If visiting FIL was stressful and anxiety-inducing before the pandemic (Shaun's pretty much the black sheep of the family), then doing it now is like, I don't even have the words.  We both come home with stress headaches from trying to stay vigilant about what is safe.  FIL doesn't make it easy.  He wants us to "try this watermelon" (we'd have to take off our masks) or "come look at this map" (getting closer to him than 6 feet away) and of course, we hug him goodbye.
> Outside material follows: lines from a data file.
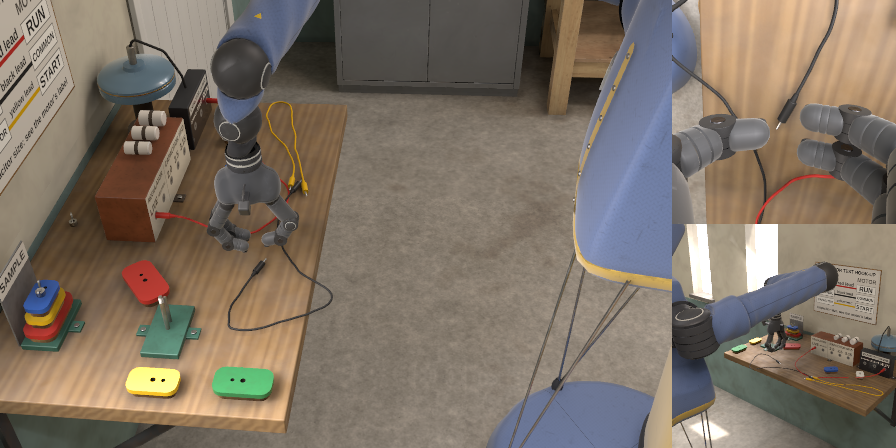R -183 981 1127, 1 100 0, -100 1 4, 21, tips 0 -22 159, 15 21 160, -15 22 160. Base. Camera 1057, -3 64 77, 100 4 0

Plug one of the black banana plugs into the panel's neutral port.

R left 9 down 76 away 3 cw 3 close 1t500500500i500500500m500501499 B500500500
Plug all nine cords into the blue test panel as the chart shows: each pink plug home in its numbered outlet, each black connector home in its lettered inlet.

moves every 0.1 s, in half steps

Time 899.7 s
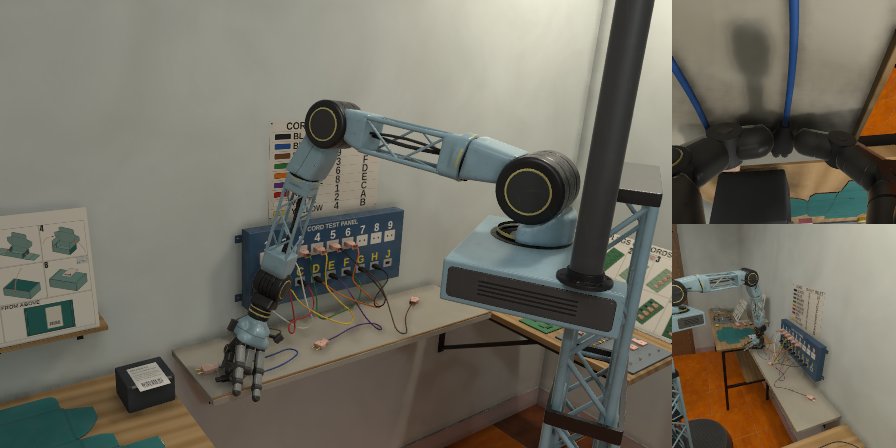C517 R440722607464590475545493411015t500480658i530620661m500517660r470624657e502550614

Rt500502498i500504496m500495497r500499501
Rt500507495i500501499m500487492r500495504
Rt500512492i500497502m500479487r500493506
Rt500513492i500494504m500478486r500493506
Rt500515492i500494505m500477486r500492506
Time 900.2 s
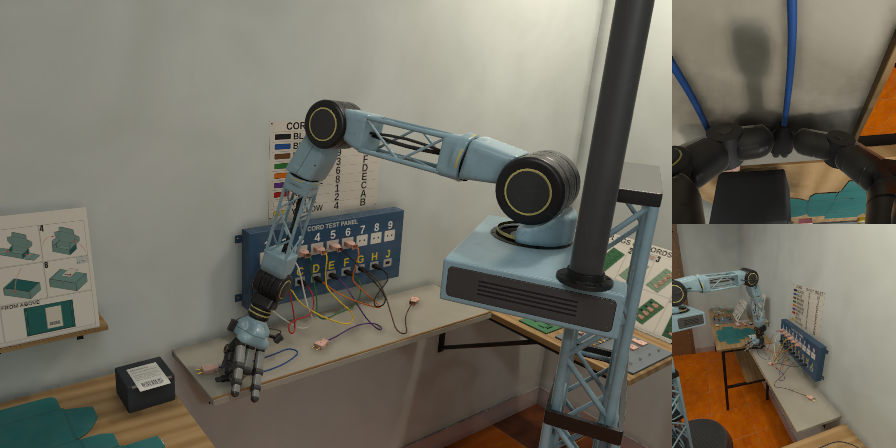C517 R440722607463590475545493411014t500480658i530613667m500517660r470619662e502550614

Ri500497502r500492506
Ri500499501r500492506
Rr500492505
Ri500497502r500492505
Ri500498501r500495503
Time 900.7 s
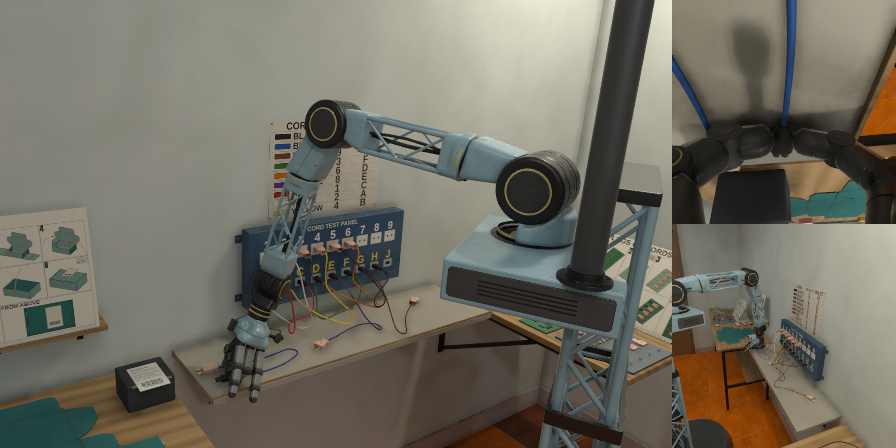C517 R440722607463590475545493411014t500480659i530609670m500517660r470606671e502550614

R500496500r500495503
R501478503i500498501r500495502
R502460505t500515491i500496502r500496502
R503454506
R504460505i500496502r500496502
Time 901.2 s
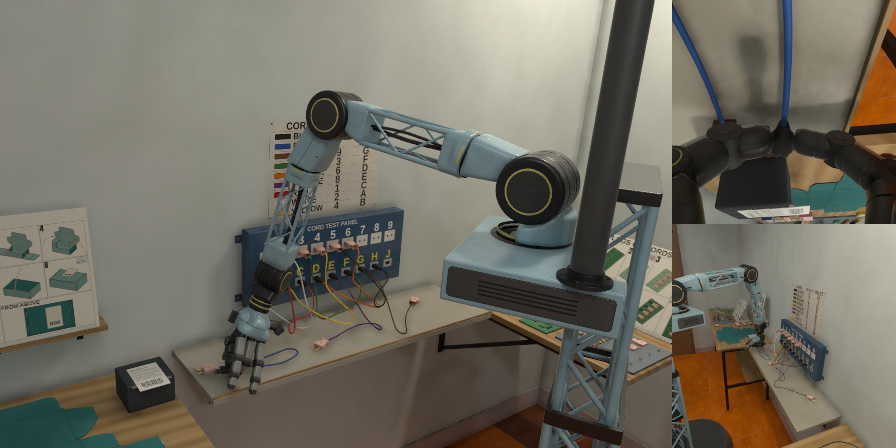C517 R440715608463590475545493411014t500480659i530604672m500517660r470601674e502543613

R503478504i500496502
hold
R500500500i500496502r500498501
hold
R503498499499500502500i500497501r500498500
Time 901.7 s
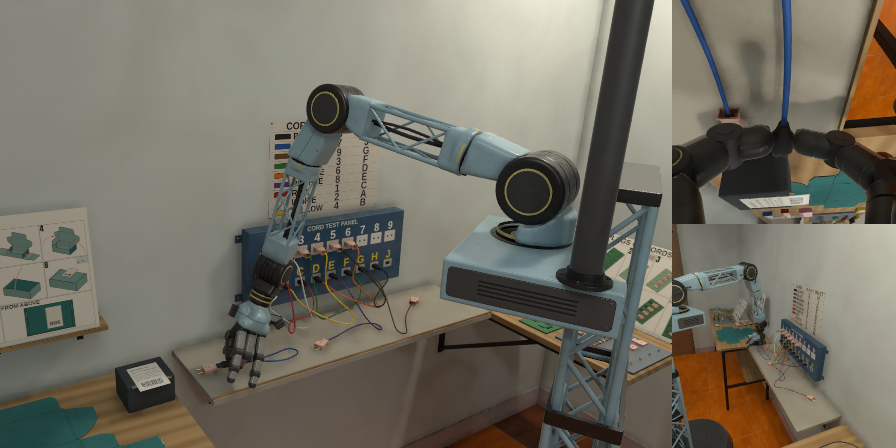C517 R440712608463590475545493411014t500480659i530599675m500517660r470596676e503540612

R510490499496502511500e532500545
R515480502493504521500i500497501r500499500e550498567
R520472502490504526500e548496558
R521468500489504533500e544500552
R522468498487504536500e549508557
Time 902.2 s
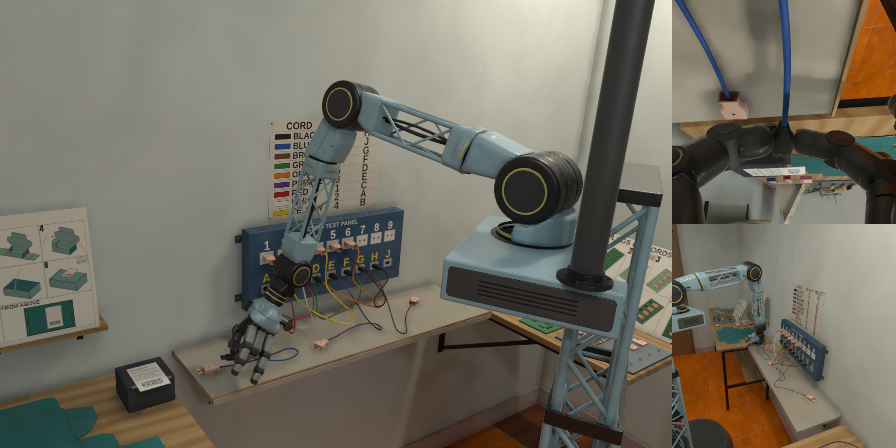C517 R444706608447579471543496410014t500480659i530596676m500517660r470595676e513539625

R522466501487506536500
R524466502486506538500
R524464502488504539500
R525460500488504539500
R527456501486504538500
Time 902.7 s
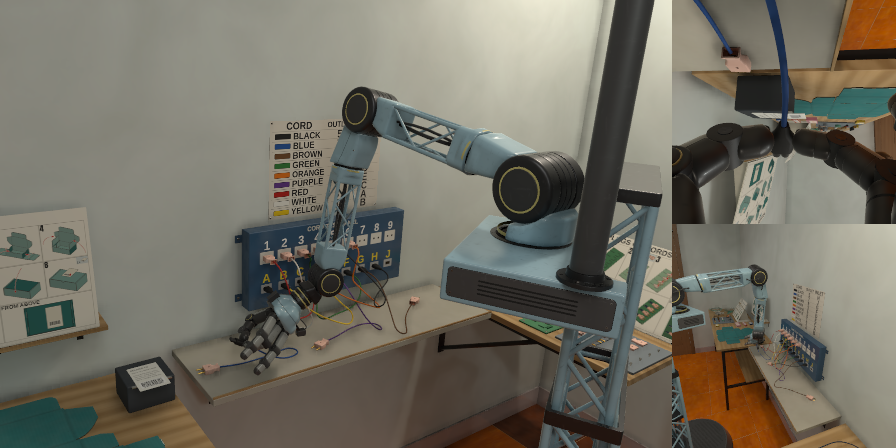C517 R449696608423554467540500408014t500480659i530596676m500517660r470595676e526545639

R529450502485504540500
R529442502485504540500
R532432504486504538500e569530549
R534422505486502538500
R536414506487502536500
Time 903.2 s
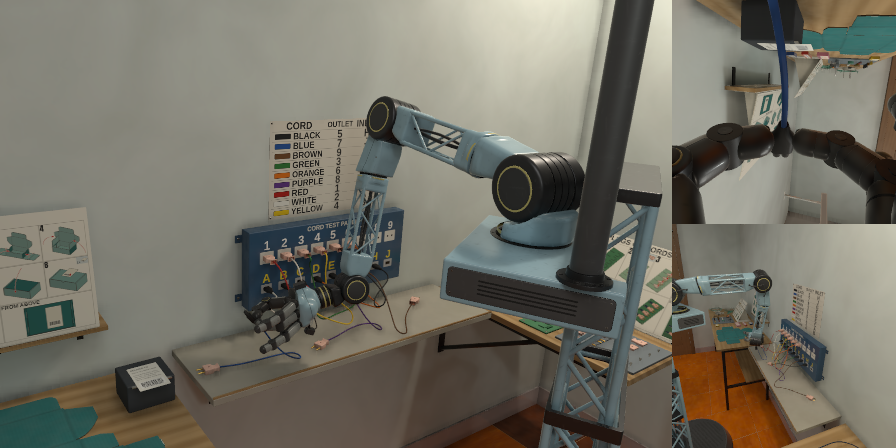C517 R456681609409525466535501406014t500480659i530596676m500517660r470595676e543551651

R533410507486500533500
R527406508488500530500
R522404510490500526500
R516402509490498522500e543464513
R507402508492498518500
I am torn between feeling selfish for not wanting us to catch COVID from him and how to be good to him and respect his wishes in what, I'm guessing he in a roundabout sort of way is trying to tell us are his last days?  I don't even know.  How long can a person live in his condition?  If it's so bad, why did he refuse to let us get him groceries so that he doesn't have to do the work or expose himself to COVID?  Why won't he let one or both of us stay out there just in case?  We offered and would have been glad to do it.  I just don't understand what is happening, but I know that Shaun and I can't do this for long.  Our mental health isn't going to allow it.

My antidepressants are failing me and this extra stress has just about put me down.  I slept for 19 of the past 24 hours.  I am not ok and I am so grateful that I have an appointment with the doctor soon.  I'm already thinking about dropping my Spanish class because I don't see how I'm going to be able to keep up with 2 classes when my full-time job seems to be depression sleeping.  I just really need help.  I don't know what to do.